Of course one reason is that fanfics are by their nature fix fics; they are an author's response to another's work, and they may chose to comment on or to change elements of that work. This ranges from exposing some of what one might consider poorer choices in the original, to completely changing the spirit. (This may be why in, say, Harry Potter fanfics, Voldemort rarely survives much past the Triwizard Tournament.)
This is a dialog that happens within original works as well; many works of science fiction and fantasy were written to ridicule or overturn existing genre conventions. Or to introduce elements that had been previously lacking (c.f. feminist science fiction, the New Wave, etc., etc.)

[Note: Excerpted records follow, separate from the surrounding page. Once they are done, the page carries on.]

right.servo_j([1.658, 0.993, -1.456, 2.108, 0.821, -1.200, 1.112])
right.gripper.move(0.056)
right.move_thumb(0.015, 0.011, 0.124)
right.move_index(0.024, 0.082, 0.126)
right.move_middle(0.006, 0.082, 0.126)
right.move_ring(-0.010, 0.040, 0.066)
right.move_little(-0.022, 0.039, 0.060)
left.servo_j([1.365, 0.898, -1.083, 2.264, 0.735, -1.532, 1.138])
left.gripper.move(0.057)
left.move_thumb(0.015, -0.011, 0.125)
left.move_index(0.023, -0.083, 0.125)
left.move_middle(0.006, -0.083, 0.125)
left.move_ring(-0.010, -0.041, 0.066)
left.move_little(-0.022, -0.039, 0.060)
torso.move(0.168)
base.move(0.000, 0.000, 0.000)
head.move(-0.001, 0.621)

The other reason is because this is the fun. The fun of all the alternate history and What If stories. Make one change, whether it is Lee victorious at Gettysburg or the Enterprise showing up in orbit around Caprica, and see what follows.
(Personally, for me this is practically the point. The original canon Harry Potter universe is all about how special magic is and how useless muggles are. Making Harry...err...Amaryllis Potter the (other) young ward of Bruce Wayne means that muggle skills and muggle ways proceed to kick ass.)
Unfortunately I'm not really doing this. There's no specific linkage of events that causes my Amanda to send a full team of mercenaries to get the Wraith Stone back. If this does come out of anything, it is from something that far predates Lara's awareness of the Stargate program.
It comes from the fact that in this universe, both canons are true. At least, as much as is possible to reconcile them. The Stargate and the Goa'uld have always been part of Lara Croft's universe, waiting for her to explore the right tomb to find them. And Amanda and the Wraith Stone, Excalibur and Mjolnir and Natla have always been part of the Stargate, SG1 universe; again, just waiting for the heroes of that show to discover them.
Oh, and one other thing. In my particular universe, the fusion I've chosen for this specific work of fiction, people aren't idiots. Actually, in the SG1 universe military people are surprisingly competent (of course "by TV standards" is a low bar, but still). And so are scientists, by and large. What's been the biggest problem for me in the majority of the fic is my efforts to admit history, archaeology, paleontology, geology, evolutionary biology, etc., etc. to the competence club; to assume that archaeologists would probably have noticed if, say, the Great Pyramid of Cheops at Giza had gone flying around the galaxy ca 3,000 BC.
In any case, this chapter brings the general military competence of the SG1 universe, as well as my general slant towards improved realism (but only when and if compatible with telling a good story) to an armed attack on Croft Manor.
It ain't going to be Home Alone. Stupid tricks don't actually work against even poorly trained gunmen (well, not often enough to risk). And you don't fire off automatic weapons indoors without someone getting hurt. I mean to maim one of my cast before this is done.
Ah, but sigh; I have no real battle plan, no good overall flow. Just a bunch of character "bits" I want to do. Half of which are, well basically, those same Home Alone kinds of gags. The cake is getting divided at least four ways here.
So none of this is unfolding organically from the original assumptions. Instead my choices are thoroughly constrained. I'm leveraging the architecture of the manor itself for every bit of plot convenience I can get from it, and as well forcing each essentially isolated encounter to fall the way I want it to fall instead of developing in any logical way.
One day. One day I will write a proper AU/cross-over, in which I really do defend how each battle came out different because of my original nail.